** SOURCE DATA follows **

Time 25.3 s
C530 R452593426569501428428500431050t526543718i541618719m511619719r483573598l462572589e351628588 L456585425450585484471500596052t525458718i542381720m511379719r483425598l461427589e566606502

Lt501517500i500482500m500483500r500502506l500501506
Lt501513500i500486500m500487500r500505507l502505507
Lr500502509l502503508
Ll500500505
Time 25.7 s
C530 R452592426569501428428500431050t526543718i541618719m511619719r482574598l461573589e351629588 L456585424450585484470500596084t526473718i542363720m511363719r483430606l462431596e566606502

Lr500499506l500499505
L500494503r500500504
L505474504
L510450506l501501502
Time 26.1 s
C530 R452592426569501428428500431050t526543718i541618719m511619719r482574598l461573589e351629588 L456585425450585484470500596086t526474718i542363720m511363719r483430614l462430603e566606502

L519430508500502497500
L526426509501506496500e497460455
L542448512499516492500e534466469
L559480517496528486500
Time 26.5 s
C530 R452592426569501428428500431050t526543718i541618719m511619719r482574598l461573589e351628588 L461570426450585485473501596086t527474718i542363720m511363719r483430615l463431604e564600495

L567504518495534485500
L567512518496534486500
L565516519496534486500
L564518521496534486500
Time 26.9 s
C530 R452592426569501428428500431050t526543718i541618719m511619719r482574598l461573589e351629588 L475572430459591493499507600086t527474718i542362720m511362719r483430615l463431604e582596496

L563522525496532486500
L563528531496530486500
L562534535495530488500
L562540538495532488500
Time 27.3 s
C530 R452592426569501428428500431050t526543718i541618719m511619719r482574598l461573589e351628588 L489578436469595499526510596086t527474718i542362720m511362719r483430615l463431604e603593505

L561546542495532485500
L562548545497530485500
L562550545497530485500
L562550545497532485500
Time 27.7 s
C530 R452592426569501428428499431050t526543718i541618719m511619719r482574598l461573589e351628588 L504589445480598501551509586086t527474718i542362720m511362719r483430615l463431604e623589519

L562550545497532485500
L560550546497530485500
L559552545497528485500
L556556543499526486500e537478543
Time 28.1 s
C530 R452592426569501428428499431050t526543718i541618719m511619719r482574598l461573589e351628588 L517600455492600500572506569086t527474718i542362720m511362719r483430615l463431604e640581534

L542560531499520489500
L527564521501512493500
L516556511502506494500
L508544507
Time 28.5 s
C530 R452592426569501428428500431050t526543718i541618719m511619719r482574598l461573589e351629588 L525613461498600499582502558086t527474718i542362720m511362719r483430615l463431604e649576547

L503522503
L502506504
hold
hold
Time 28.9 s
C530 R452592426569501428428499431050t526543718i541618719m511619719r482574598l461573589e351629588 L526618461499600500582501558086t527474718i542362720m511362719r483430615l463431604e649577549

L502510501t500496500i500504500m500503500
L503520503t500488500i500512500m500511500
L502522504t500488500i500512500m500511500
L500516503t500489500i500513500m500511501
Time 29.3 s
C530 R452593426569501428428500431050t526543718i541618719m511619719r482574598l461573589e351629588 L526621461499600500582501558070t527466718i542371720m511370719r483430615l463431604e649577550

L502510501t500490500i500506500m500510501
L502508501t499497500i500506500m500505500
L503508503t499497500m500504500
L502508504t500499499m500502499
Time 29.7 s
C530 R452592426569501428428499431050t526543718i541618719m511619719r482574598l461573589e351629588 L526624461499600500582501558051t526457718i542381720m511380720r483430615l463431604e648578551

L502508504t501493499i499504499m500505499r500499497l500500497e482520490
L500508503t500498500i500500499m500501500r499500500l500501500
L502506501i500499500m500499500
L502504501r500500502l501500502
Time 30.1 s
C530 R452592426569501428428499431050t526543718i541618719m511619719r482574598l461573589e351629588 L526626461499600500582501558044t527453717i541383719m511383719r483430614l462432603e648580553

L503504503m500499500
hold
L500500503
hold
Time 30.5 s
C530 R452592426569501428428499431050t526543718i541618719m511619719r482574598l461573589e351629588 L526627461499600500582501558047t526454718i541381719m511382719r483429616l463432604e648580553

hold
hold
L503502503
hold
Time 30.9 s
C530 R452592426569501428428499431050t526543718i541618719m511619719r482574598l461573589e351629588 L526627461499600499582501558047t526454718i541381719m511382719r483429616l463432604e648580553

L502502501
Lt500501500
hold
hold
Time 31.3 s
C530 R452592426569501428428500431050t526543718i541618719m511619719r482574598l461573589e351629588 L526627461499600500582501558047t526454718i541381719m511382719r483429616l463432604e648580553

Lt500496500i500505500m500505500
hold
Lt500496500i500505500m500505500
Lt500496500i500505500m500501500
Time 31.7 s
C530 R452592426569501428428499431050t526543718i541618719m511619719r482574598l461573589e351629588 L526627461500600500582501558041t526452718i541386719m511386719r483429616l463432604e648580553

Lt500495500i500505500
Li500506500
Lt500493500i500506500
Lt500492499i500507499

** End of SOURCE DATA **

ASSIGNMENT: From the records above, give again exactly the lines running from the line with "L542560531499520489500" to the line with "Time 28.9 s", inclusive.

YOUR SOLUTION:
L542560531499520489500
L527564521501512493500
L516556511502506494500
L508544507
Time 28.5 s
C530 R452592426569501428428500431050t526543718i541618719m511619719r482574598l461573589e351629588 L525613461498600499582502558086t527474718i542362720m511362719r483430615l463431604e649576547

L503522503
L502506504
hold
hold
Time 28.9 s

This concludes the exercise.